Flash! Selma's telekinesis intensified again, gripping Herman and shoving downward as hard as he could. The yak soared toward the intact edge before dropping far faster than under normal gravity, barely scraping the clifftop with his hooves. Herman glared at him as he stepped closer, still straining down and away with an ice-blue field that matched Herman's uniform. Both sweated; neither spoke.

Herman lost his grip.

Without so much as a roar, his hairy mass plummeted away, losing itself in the darkness of the chasm. Selma stared over the edge, a broad smirk splitting his face. He was alone.

"Yeeeeesss!" He reared back, punching at the darkened sky. "Yesssss! At last, they're both gone! 'Ambassador Herman destroys Steel District in petty nonsensical plot; Selma delivers vengeance! Commander Valey too cowardly to assist; flees city!' I win, and I can hear the news already! All the pieces have fallen, and I win everything! I'll be famous, and I win!"

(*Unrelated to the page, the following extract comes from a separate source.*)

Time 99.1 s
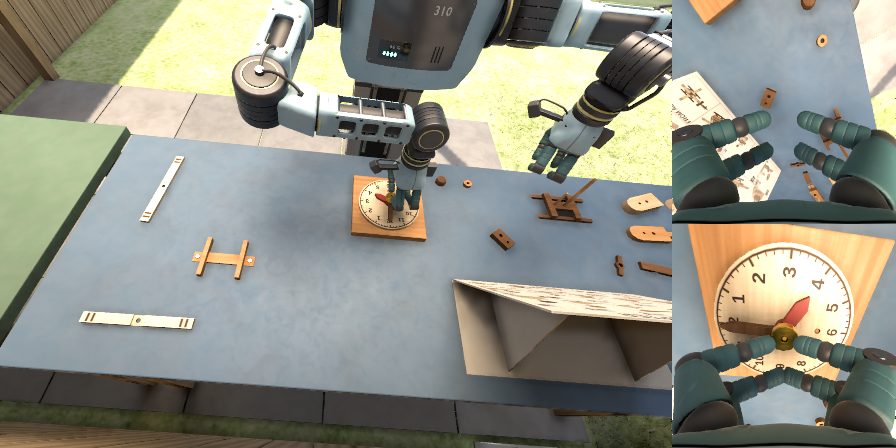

He danced back from the edge in exuberance... and tripped on an abandoned silver handle. Grumbling, he rose to his hooves, dusted off his face, and stared at Herman's magic axe. The faintest feeling that he was forgetting something crossed his mine, but he shrugged it off. He didn't have any part of Herman's body as proof he was dead, but a weapon that could be summoned by its owner at will should be good enough. Hefting it in his aura, almost staggering under its silver weight, he strode through the door to the Water District, a chill wind blowing against his back.